I don’t know where it came from, but, somehow, I caught a cold. The first thing I did when I noticed the symptoms was make a trip to the grocery store—to pick up some medicine and chocolate, of course.
I’ve discovered, though, that it is impossible to go in a grocery store and just find a single item.
Finding the nasal decongestant in a grocery store is like trying to find a McDonalds in the middle of Narnia—you’re not sure how you got there or if the McDonalds is even there. There’s a McDonald’s everywhere though, right? So you think there’s gotta be one around there somewhere…
Ultimately, you’re tired, confused, and just want some nuggets (or nasal decongestant, as the case may be).
[I just want to take a moment to point something out. My visual interpretation of Mr. Tumnus looks exactly like my interpretation of Hagrid. This is some high quality art work, y’all.]
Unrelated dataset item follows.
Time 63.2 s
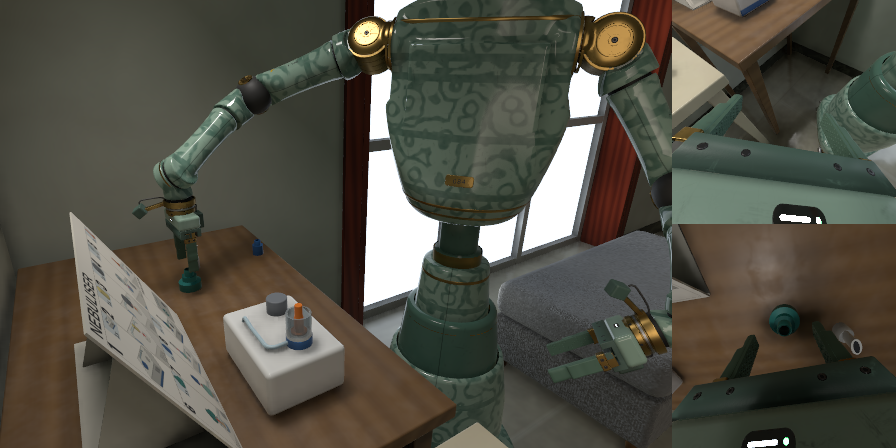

I have the exact same problem when I go into a grocery store to do normal shopping too.
Once every couple of weeks I will wake up and open the pantry door, looking for food. (Or coffee. In fact, it’s almost always coffee that I look for in the morning. Coffee is pretty much the substance I center my life around these days.)
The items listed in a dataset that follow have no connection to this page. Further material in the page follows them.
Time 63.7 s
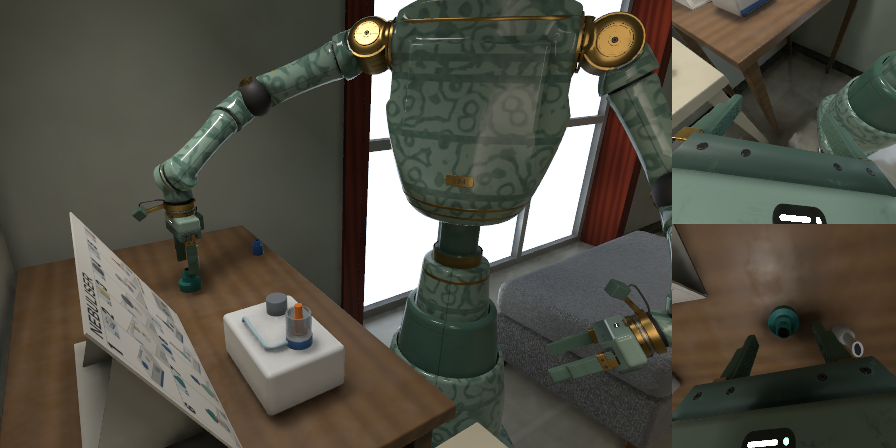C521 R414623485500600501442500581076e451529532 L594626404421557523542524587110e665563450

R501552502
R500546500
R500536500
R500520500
Regardless, once I open this door two things immediately come to my attention:
- There is no coffee here…
- Wait. There’s no food here either.
And, thus, I know that I have to do grocery shopping.
The moment I enter a grocery store I’m simultaneously confused and annoyed—
confused because I’ve instantly forgotten what exactly I need;
annoyed because some soccer mom comes up behind me with a buggy that’s as big as the SUV she drove to get there.
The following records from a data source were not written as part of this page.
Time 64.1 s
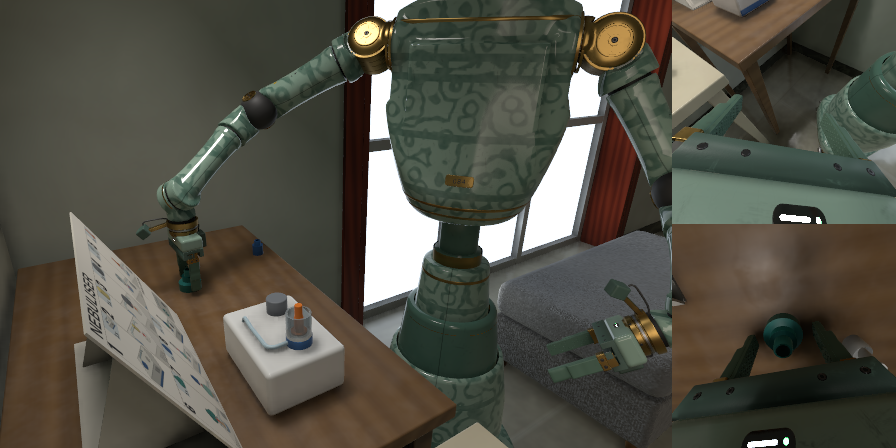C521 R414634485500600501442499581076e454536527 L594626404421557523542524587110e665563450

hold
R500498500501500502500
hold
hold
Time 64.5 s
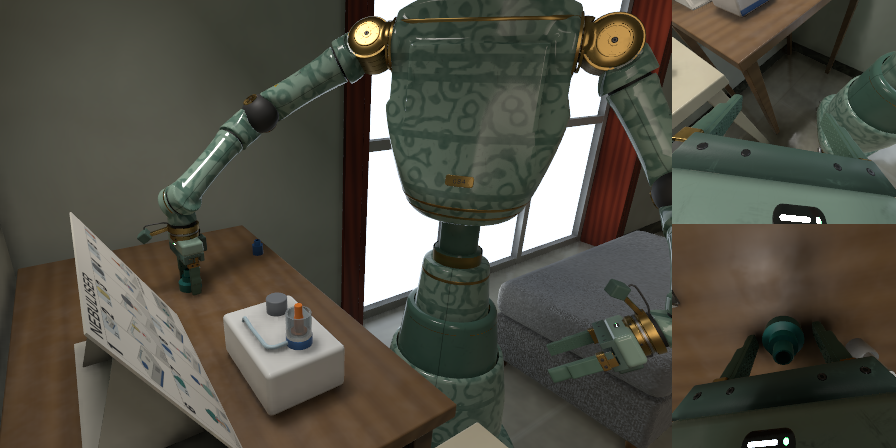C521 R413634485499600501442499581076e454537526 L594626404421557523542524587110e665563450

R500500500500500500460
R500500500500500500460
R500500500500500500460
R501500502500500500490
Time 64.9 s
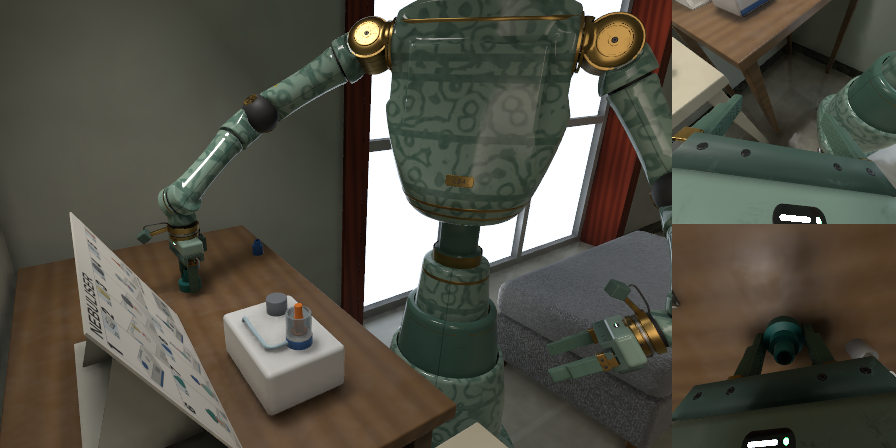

Normally, I have no problem with soccer moms—hey, my mom was one, AND they tend to make some awesome cookies. In a grocery store, though, they move through that place like they’re running a marathon, and, somehow, a couple of them tend to get stuck behind me.
She tries to cough quietly, telling me to move out of the way, but it comes out as more of a wheeze.
Quickly, I dodge right. BUT, little do I know, I’ve leaped right into the produce isle—soccer mom starts following me.
Throughout the store, we go one isle after another, and every few seconds I hear her tapping her shoe waiting for me to move along.
I’ve only been buying my own groceries for a half year now, though, and I still don’t know what I need to survive for two weeks. It still takes thought to figure out whether I not I need something.
It’s stressful, so I start to go a bit crazy with the shopping…
I know I need cheese, but we’re in an isle of Cheese-Its. We already passed the cheese section, didn’t we? Maybe. I don’t know.
And, really, they’re sort of the same thing.
Oh! Lunchables! Delicious!
Once we get to the cereal isle, soccer mom calms down a little—the sheer variety of cereals preoccupies her for the moment.
In this window of time, I have a moment to explore the pasta without her impatient sighs. This is probably why I eat so much pasta.
Ew, what is this? It looks like horse radish… wait. It is horse radish.
The freezer isle is a little bit easier to manage.
She focuses on the kid’s frozen dinners. I focus on Lean Cuisines.
She gets those fancy pizzas with cookies or cheese-stuffed crust. I get the Kroger-brand stuff. If I close my eyes and pretend, the Kroger brand begins to taste just like the fancy stuff.
Hm. Do I already own bacon? Well, there ain’t no such thing as too much bacon!
Coffee! CoFfEe! COffeE CofFEE CoffEE! Yay!
Toward the end of our grocery journey together, we reach the toilet-paper-and-napkins isle…
I look at the isle, then I stare hard at my buggy. Mainly, I want to know:
How fast will it go? And How far can it take me?
The opportunity it perfect. I’m in an isle that is covered in soft plushie cleaning supplies—it’s like bowling with bumper lanes! But I’m the ball!
BUT once I take that fateful step back—to gain some speed—I run into her. The soccer mom.
We exchange a look. Mine says, “Oh, my bad, forgot you were there.”
Hers says, “Don’t. You. Dare.”
As fate would have it, we both end up side-by-side at some self-checkout lanes, and it’s a constant staring match.
This lady gives me a judgment look because she knows I forgot the simple things, like milk and bread, and, instead, loaded up with chocolate and coffee and fruit roll-ups.
Meanwhile, I stare at her counting how many different types of yogurt she got—hell. I didn’t know that much yogurt existed. I do NOT remember seeing that much yogurt in the dairy section.
Rumor has it that there are these things called “grocery lists” that help people get what they need when they go shopping. From what I understand though, their existence is like Big Foot’s—people say they’ve seen it in the wild, but no one is able to prove it.